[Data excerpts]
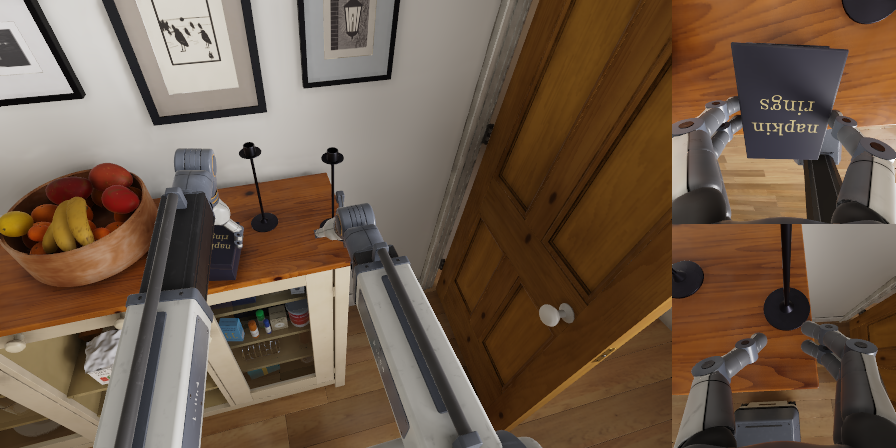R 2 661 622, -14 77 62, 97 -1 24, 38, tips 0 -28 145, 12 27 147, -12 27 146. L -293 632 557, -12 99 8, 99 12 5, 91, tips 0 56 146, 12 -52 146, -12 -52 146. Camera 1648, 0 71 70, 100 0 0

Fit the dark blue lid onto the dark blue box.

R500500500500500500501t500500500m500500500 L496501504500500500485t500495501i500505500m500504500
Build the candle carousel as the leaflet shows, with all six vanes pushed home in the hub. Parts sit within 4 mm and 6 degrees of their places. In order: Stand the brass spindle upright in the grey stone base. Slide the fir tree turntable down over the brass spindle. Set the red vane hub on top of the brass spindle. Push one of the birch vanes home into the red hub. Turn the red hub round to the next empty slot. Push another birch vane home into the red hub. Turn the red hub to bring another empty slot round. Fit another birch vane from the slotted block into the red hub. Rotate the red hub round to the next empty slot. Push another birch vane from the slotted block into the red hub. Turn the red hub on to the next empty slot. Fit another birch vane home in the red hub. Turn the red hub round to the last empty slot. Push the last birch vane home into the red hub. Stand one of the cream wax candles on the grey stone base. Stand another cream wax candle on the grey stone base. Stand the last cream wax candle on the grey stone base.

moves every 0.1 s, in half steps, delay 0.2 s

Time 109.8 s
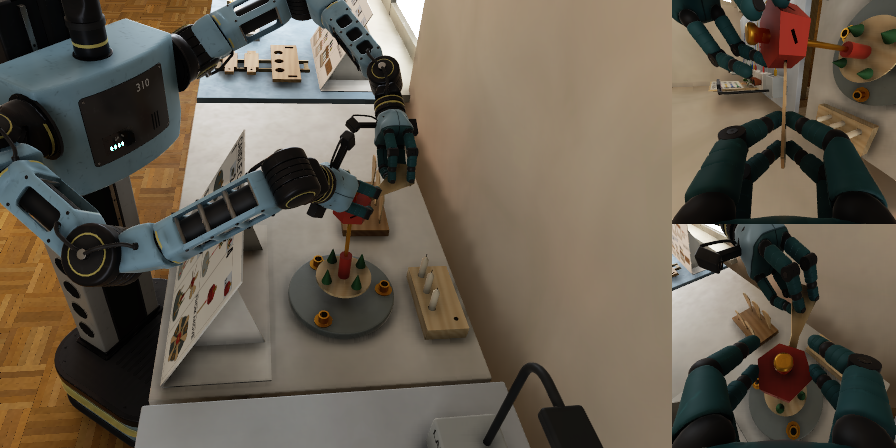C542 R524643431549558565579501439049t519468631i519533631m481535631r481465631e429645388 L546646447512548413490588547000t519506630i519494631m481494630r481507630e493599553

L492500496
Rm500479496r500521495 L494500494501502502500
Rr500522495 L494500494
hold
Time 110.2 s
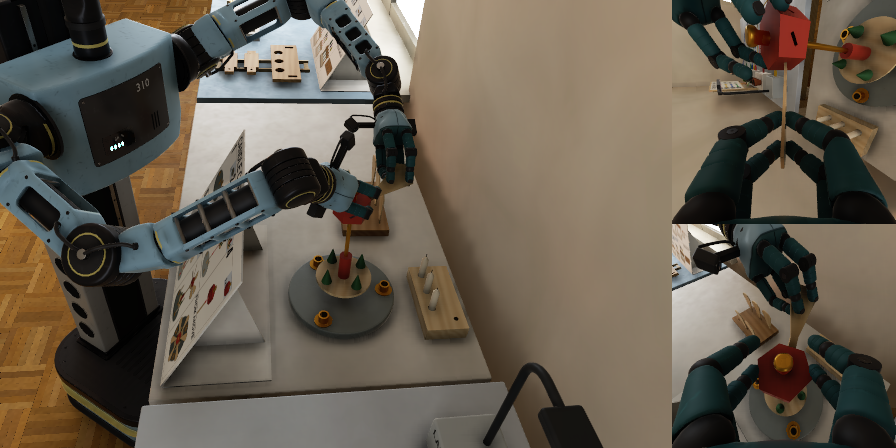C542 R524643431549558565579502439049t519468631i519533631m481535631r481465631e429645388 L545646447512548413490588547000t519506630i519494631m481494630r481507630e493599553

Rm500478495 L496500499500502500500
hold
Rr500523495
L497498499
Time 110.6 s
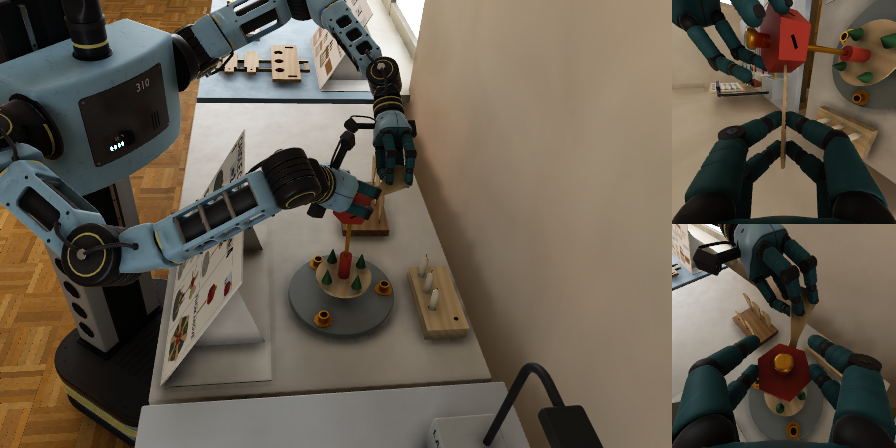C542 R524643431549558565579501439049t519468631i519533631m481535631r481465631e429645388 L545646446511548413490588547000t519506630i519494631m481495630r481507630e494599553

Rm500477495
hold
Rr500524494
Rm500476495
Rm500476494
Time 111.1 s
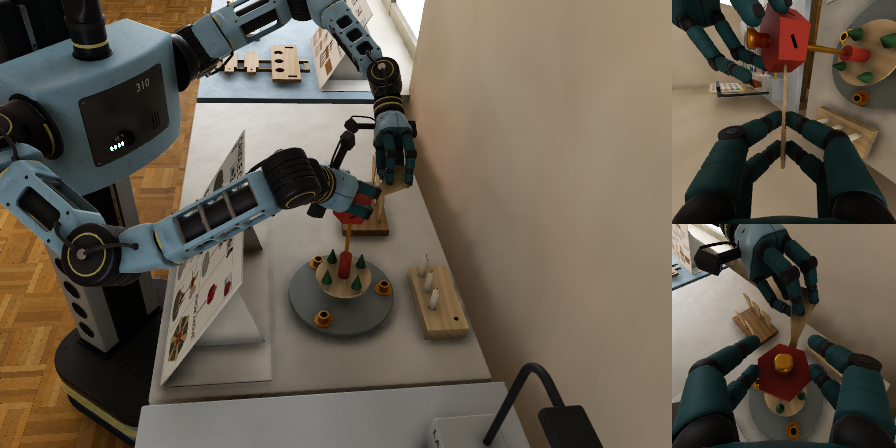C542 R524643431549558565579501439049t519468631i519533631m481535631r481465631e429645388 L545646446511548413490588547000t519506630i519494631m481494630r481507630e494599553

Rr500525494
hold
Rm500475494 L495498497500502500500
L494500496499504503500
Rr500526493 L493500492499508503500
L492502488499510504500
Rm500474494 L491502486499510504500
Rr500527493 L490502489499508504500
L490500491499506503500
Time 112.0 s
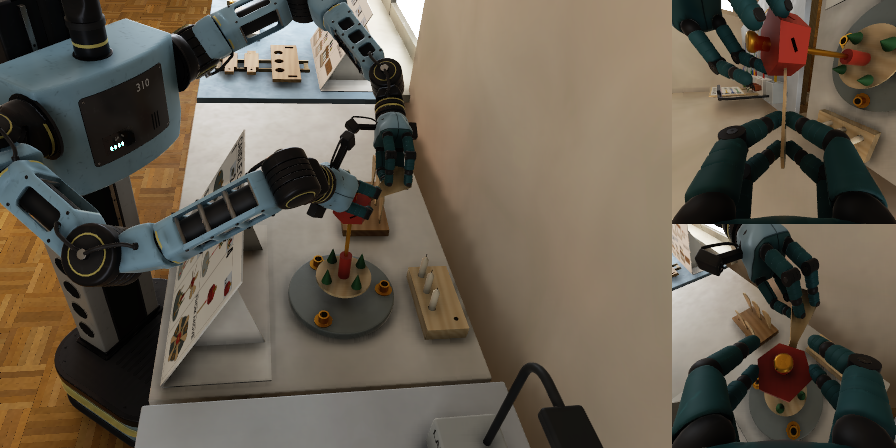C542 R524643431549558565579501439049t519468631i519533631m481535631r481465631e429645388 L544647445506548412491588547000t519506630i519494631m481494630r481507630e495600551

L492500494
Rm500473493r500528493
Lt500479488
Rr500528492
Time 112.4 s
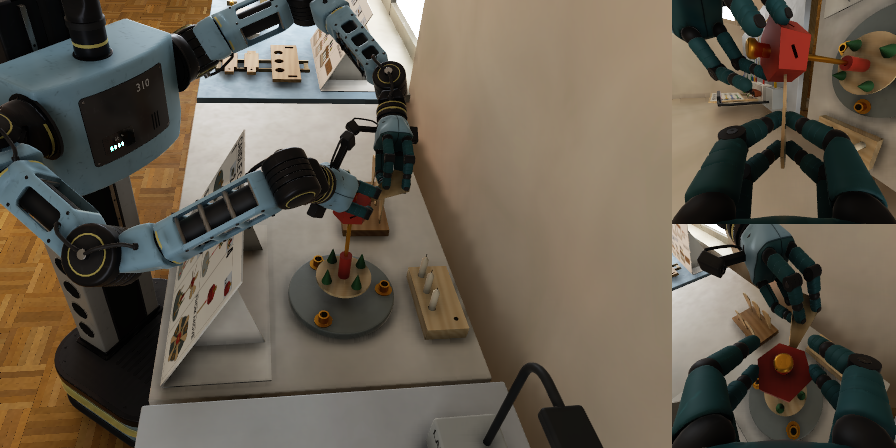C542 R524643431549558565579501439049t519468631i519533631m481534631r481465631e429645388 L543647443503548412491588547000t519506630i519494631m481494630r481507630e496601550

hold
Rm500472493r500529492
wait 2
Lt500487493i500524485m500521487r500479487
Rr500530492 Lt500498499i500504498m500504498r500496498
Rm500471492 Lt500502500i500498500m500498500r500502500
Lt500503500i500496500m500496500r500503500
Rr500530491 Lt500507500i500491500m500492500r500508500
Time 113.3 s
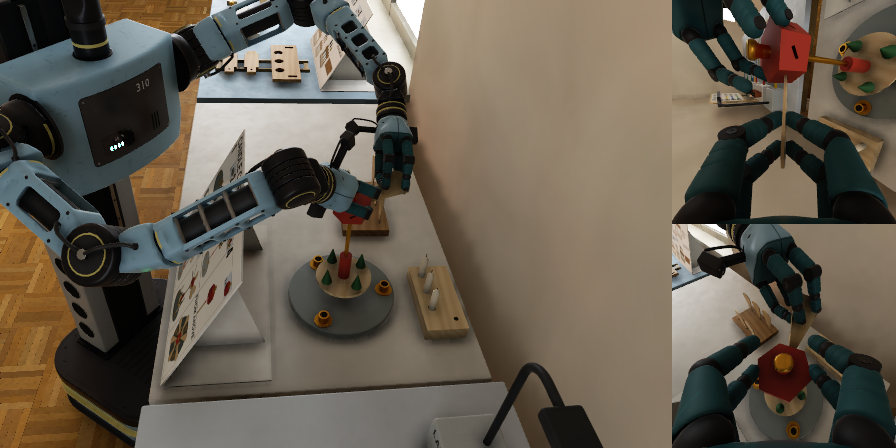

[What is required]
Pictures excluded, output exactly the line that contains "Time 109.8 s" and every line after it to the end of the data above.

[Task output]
Time 109.8 s
C542 R524643431549558565579501439049t519468631i519533631m481535631r481465631e429645388 L546646447512548413490588547000t519506630i519494631m481494630r481507630e493599553

L492500496
Rm500479496r500521495 L494500494501502502500
Rr500522495 L494500494
hold
Time 110.2 s
C542 R524643431549558565579502439049t519468631i519533631m481535631r481465631e429645388 L545646447512548413490588547000t519506630i519494631m481494630r481507630e493599553

Rm500478495 L496500499500502500500
hold
Rr500523495
L497498499
Time 110.6 s
C542 R524643431549558565579501439049t519468631i519533631m481535631r481465631e429645388 L545646446511548413490588547000t519506630i519494631m481495630r481507630e494599553

Rm500477495
hold
Rr500524494
Rm500476495
Rm500476494
Time 111.1 s
C542 R524643431549558565579501439049t519468631i519533631m481535631r481465631e429645388 L545646446511548413490588547000t519506630i519494631m481494630r481507630e494599553

Rr500525494
hold
Rm500475494 L495498497500502500500
L494500496499504503500
Rr500526493 L493500492499508503500
L492502488499510504500
Rm500474494 L491502486499510504500
Rr500527493 L490502489499508504500
L490500491499506503500
Time 112.0 s
C542 R524643431549558565579501439049t519468631i519533631m481535631r481465631e429645388 L544647445506548412491588547000t519506630i519494631m481494630r481507630e495600551

L492500494
Rm500473493r500528493
Lt500479488
Rr500528492
Time 112.4 s
C542 R524643431549558565579501439049t519468631i519533631m481534631r481465631e429645388 L543647443503548412491588547000t519506630i519494631m481494630r481507630e496601550

hold
Rm500472493r500529492
wait 2
Lt500487493i500524485m500521487r500479487
Rr500530492 Lt500498499i500504498m500504498r500496498
Rm500471492 Lt500502500i500498500m500498500r500502500
Lt500503500i500496500m500496500r500503500
Rr500530491 Lt500507500i500491500m500492500r500508500
Time 113.3 s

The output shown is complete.